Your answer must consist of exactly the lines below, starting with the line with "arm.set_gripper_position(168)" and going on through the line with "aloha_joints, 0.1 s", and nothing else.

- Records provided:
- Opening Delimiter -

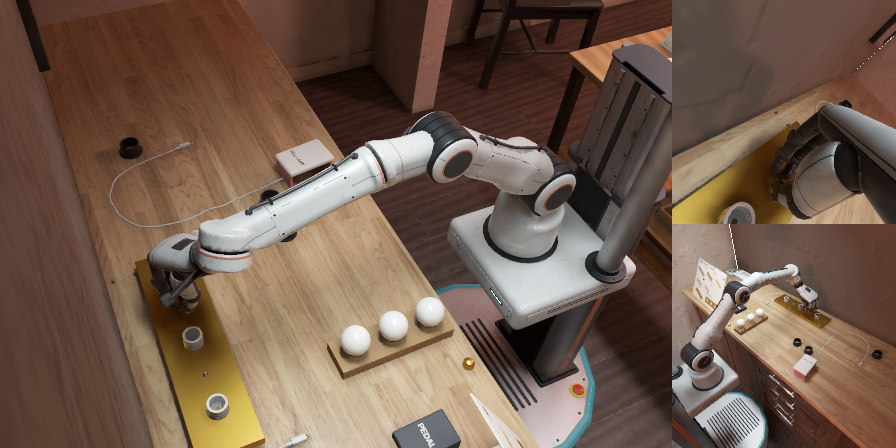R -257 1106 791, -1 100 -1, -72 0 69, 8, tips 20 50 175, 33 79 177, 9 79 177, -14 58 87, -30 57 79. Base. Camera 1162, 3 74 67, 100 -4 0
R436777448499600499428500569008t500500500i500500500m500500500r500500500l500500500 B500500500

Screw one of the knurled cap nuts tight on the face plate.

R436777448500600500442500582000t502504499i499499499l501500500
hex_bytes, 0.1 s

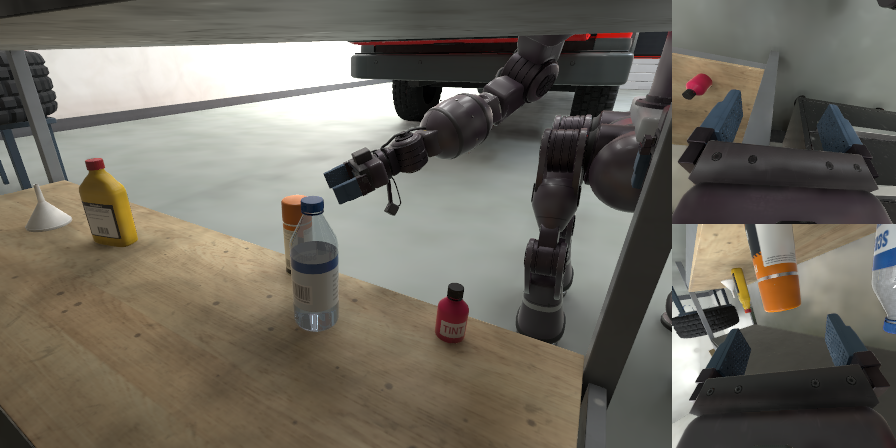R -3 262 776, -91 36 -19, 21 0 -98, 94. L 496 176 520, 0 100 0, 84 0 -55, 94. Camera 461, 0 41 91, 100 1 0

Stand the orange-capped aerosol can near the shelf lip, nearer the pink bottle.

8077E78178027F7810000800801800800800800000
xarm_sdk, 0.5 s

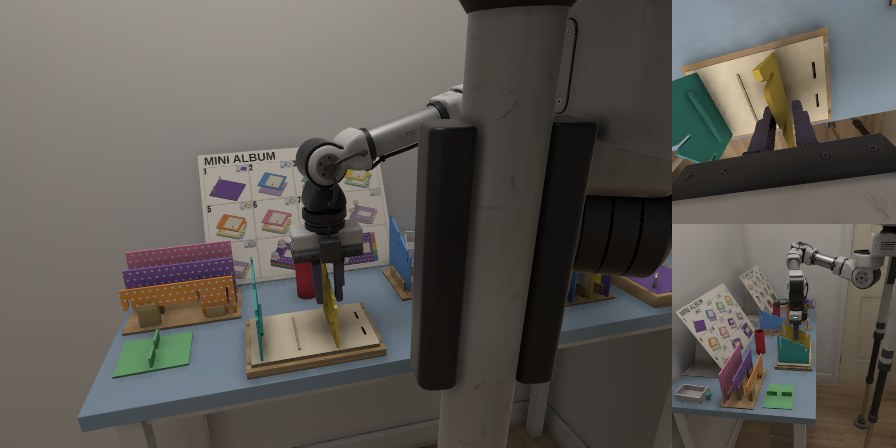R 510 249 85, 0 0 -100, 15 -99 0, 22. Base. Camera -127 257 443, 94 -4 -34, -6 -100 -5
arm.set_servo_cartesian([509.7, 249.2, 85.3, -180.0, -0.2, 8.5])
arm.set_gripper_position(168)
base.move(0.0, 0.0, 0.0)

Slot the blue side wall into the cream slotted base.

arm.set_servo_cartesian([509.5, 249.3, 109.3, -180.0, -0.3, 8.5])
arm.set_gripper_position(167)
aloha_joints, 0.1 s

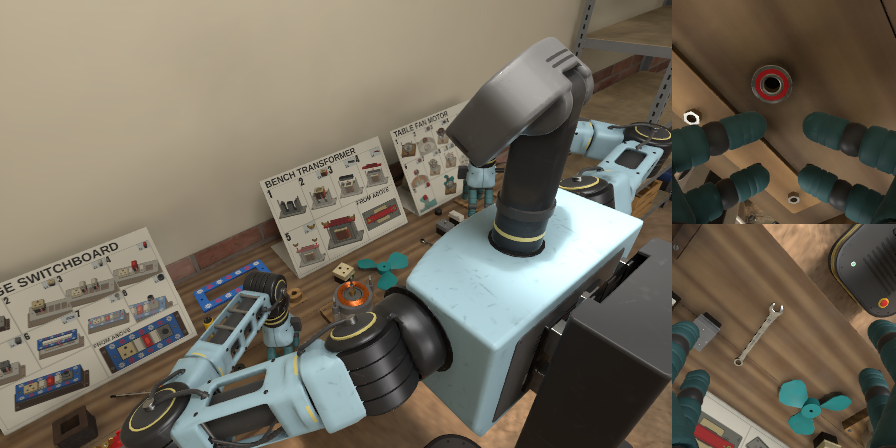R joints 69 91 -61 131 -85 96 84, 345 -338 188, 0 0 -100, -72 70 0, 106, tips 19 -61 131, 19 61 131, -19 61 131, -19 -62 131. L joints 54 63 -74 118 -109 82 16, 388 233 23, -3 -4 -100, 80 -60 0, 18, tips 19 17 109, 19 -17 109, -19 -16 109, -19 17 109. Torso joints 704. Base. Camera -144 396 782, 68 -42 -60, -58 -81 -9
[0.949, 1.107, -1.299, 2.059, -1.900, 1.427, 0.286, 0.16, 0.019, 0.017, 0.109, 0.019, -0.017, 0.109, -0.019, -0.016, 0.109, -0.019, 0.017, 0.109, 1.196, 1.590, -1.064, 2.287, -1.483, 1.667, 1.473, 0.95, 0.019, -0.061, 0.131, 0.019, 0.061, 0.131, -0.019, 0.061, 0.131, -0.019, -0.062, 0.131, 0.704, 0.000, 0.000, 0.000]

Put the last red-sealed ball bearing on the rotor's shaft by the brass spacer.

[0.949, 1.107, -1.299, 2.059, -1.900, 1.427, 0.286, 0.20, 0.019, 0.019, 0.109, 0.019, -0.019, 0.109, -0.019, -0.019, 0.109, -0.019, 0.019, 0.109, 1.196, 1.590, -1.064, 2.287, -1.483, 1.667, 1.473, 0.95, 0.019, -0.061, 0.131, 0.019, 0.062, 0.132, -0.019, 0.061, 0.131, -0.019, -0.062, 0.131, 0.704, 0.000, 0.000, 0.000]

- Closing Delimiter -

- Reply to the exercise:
arm.set_gripper_position(168)
base.move(0.0, 0.0, 0.0)

Slot the blue side wall into the cream slotted base.

arm.set_servo_cartesian([509.5, 249.3, 109.3, -180.0, -0.3, 8.5])
arm.set_gripper_position(167)
aloha_joints, 0.1 s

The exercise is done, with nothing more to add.